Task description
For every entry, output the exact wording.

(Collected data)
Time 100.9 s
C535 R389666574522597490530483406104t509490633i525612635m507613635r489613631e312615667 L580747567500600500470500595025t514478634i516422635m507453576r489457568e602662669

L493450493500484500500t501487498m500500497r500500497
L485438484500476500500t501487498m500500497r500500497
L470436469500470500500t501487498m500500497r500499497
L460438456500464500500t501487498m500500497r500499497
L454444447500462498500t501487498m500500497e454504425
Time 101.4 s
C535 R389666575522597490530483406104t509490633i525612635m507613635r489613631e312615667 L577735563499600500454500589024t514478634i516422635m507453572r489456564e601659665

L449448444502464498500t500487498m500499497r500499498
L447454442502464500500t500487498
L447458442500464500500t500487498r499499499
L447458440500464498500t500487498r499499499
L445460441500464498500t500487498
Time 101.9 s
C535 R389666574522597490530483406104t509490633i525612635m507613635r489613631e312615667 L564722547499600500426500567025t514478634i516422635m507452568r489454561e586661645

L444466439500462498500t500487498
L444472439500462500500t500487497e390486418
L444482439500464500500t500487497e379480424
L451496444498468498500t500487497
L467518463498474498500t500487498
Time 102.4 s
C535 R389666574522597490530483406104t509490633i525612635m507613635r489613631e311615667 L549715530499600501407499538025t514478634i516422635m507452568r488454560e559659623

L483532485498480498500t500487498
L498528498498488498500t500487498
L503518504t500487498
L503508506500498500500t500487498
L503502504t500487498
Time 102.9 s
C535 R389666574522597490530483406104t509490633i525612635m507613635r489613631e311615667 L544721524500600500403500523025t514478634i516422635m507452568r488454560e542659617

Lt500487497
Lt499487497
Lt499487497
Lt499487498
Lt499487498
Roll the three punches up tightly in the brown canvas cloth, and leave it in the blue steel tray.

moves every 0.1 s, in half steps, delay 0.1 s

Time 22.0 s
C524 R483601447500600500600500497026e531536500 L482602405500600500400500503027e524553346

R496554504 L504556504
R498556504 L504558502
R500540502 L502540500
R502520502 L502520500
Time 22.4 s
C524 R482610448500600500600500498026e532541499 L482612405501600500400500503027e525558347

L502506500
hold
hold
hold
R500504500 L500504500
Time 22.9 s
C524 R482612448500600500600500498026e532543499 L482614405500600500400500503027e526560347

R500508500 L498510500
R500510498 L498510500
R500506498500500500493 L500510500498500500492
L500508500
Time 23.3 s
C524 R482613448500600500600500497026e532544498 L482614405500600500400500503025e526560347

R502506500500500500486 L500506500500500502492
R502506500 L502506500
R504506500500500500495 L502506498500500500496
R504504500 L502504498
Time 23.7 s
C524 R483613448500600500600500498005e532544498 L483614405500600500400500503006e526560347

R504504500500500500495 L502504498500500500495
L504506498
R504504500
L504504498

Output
Time 100.9 s
C535 R389666574522597490530483406104t509490633i525612635m507613635r489613631e312615667 L580747567500600500470500595025t514478634i516422635m507453576r489457568e602662669

L493450493500484500500t501487498m500500497r500500497
L485438484500476500500t501487498m500500497r500500497
L470436469500470500500t501487498m500500497r500499497
L460438456500464500500t501487498m500500497r500499497
L454444447500462498500t501487498m500500497e454504425
Time 101.4 s
C535 R389666575522597490530483406104t509490633i525612635m507613635r489613631e312615667 L577735563499600500454500589024t514478634i516422635m507453572r489456564e601659665

L449448444502464498500t500487498m500499497r500499498
L447454442502464500500t500487498
L447458442500464500500t500487498r499499499
L447458440500464498500t500487498r499499499
L445460441500464498500t500487498
Time 101.9 s
C535 R389666574522597490530483406104t509490633i525612635m507613635r489613631e312615667 L564722547499600500426500567025t514478634i516422635m507452568r489454561e586661645

L444466439500462498500t500487498
L444472439500462500500t500487497e390486418
L444482439500464500500t500487497e379480424
L451496444498468498500t500487497
L467518463498474498500t500487498
Time 102.4 s
C535 R389666574522597490530483406104t509490633i525612635m507613635r489613631e311615667 L549715530499600501407499538025t514478634i516422635m507452568r488454560e559659623

L483532485498480498500t500487498
L498528498498488498500t500487498
L503518504t500487498
L503508506500498500500t500487498
L503502504t500487498
Time 102.9 s
C535 R389666574522597490530483406104t509490633i525612635m507613635r489613631e311615667 L544721524500600500403500523025t514478634i516422635m507452568r488454560e542659617

Lt500487497
Lt499487497
Lt499487497
Lt499487498
Lt499487498
Roll the three punches up tightly in the brown canvas cloth, and leave it in the blue steel tray.

moves every 0.1 s, in half steps, delay 0.1 s

Time 22.0 s
C524 R483601447500600500600500497026e531536500 L482602405500600500400500503027e524553346

R496554504 L504556504
R498556504 L504558502
R500540502 L502540500
R502520502 L502520500
Time 22.4 s
C524 R482610448500600500600500498026e532541499 L482612405501600500400500503027e525558347

L502506500
hold
hold
hold
R500504500 L500504500
Time 22.9 s
C524 R482612448500600500600500498026e532543499 L482614405500600500400500503027e526560347

R500508500 L498510500
R500510498 L498510500
R500506498500500500493 L500510500498500500492
L500508500
Time 23.3 s
C524 R482613448500600500600500497026e532544498 L482614405500600500400500503025e526560347

R502506500500500500486 L500506500500500502492
R502506500 L502506500
R504506500500500500495 L502506498500500500496
R504504500 L502504498
Time 23.7 s
C524 R483613448500600500600500498005e532544498 L483614405500600500400500503006e526560347

R504504500500500500495 L502504498500500500495
L504506498
R504504500
L504504498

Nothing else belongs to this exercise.